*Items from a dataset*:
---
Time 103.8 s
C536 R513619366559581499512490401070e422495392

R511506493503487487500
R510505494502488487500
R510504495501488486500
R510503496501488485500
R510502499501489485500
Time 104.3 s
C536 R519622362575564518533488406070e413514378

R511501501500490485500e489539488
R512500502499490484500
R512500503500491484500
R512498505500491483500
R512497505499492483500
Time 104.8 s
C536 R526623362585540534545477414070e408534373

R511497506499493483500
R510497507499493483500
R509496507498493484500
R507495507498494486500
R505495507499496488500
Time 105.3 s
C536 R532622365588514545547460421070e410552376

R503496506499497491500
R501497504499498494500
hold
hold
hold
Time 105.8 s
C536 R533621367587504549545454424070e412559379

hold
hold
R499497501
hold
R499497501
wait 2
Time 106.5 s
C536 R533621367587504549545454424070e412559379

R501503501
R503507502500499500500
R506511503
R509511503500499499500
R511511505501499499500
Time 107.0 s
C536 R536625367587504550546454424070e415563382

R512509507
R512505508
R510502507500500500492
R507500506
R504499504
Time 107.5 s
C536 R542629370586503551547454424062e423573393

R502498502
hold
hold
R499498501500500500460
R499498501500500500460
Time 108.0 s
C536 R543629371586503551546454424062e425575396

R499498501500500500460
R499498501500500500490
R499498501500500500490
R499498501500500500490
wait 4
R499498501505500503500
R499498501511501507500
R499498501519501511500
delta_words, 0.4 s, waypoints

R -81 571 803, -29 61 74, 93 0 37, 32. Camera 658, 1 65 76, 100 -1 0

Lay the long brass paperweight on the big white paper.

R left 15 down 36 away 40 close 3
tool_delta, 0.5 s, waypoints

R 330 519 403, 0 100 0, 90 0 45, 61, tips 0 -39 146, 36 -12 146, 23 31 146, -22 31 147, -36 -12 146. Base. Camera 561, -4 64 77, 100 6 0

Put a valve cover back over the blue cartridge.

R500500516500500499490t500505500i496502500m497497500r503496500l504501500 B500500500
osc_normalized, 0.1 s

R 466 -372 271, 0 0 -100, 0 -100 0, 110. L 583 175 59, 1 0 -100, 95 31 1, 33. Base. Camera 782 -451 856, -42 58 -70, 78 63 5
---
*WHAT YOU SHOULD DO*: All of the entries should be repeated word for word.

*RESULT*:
Time 103.8 s
C536 R513619366559581499512490401070e422495392

R511506493503487487500
R510505494502488487500
R510504495501488486500
R510503496501488485500
R510502499501489485500
Time 104.3 s
C536 R519622362575564518533488406070e413514378

R511501501500490485500e489539488
R512500502499490484500
R512500503500491484500
R512498505500491483500
R512497505499492483500
Time 104.8 s
C536 R526623362585540534545477414070e408534373

R511497506499493483500
R510497507499493483500
R509496507498493484500
R507495507498494486500
R505495507499496488500
Time 105.3 s
C536 R532622365588514545547460421070e410552376

R503496506499497491500
R501497504499498494500
hold
hold
hold
Time 105.8 s
C536 R533621367587504549545454424070e412559379

hold
hold
R499497501
hold
R499497501
wait 2
Time 106.5 s
C536 R533621367587504549545454424070e412559379

R501503501
R503507502500499500500
R506511503
R509511503500499499500
R511511505501499499500
Time 107.0 s
C536 R536625367587504550546454424070e415563382

R512509507
R512505508
R510502507500500500492
R507500506
R504499504
Time 107.5 s
C536 R542629370586503551547454424062e423573393

R502498502
hold
hold
R499498501500500500460
R499498501500500500460
Time 108.0 s
C536 R543629371586503551546454424062e425575396

R499498501500500500460
R499498501500500500490
R499498501500500500490
R499498501500500500490
wait 4
R499498501505500503500
R499498501511501507500
R499498501519501511500
delta_words, 0.4 s, waypoints

R -81 571 803, -29 61 74, 93 0 37, 32. Camera 658, 1 65 76, 100 -1 0

Lay the long brass paperweight on the big white paper.

R left 15 down 36 away 40 close 3
tool_delta, 0.5 s, waypoints

R 330 519 403, 0 100 0, 90 0 45, 61, tips 0 -39 146, 36 -12 146, 23 31 146, -22 31 147, -36 -12 146. Base. Camera 561, -4 64 77, 100 6 0

Put a valve cover back over the blue cartridge.

R500500516500500499490t500505500i496502500m497497500r503496500l504501500 B500500500
osc_normalized, 0.1 s

R 466 -372 271, 0 0 -100, 0 -100 0, 110. L 583 175 59, 1 0 -100, 95 31 1, 33. Base. Camera 782 -451 856, -42 58 -70, 78 63 5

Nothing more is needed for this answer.